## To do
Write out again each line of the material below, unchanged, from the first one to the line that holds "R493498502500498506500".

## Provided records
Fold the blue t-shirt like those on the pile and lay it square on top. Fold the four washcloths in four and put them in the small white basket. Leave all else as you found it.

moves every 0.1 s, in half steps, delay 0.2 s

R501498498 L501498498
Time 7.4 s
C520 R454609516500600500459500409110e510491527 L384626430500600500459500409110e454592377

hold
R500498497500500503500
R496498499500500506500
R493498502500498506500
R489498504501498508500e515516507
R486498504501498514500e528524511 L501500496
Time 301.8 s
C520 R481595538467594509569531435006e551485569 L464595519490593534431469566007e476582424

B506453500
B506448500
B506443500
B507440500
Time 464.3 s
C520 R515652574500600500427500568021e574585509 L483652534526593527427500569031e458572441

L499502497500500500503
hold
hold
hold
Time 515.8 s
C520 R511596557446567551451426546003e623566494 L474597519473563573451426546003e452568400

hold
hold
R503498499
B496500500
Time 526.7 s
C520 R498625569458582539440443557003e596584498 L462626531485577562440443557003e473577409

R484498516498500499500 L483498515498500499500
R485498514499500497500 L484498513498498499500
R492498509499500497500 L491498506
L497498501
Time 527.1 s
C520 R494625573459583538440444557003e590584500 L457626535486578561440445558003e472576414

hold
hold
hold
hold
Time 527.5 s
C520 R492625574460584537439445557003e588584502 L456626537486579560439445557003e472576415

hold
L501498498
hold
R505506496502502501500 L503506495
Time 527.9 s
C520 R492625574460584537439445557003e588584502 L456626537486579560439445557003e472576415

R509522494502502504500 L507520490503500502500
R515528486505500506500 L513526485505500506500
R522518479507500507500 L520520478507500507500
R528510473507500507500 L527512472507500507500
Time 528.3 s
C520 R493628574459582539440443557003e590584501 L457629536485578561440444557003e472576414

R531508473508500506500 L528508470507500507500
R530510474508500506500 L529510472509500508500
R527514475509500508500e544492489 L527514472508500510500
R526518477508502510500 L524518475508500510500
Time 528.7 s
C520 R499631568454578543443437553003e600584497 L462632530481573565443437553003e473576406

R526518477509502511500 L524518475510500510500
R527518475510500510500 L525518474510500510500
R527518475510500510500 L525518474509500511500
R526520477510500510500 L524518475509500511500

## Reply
Fold the blue t-shirt like those on the pile and lay it square on top. Fold the four washcloths in four and put them in the small white basket. Leave all else as you found it.

moves every 0.1 s, in half steps, delay 0.2 s

R501498498 L501498498
Time 7.4 s
C520 R454609516500600500459500409110e510491527 L384626430500600500459500409110e454592377

hold
R500498497500500503500
R496498499500500506500
R493498502500498506500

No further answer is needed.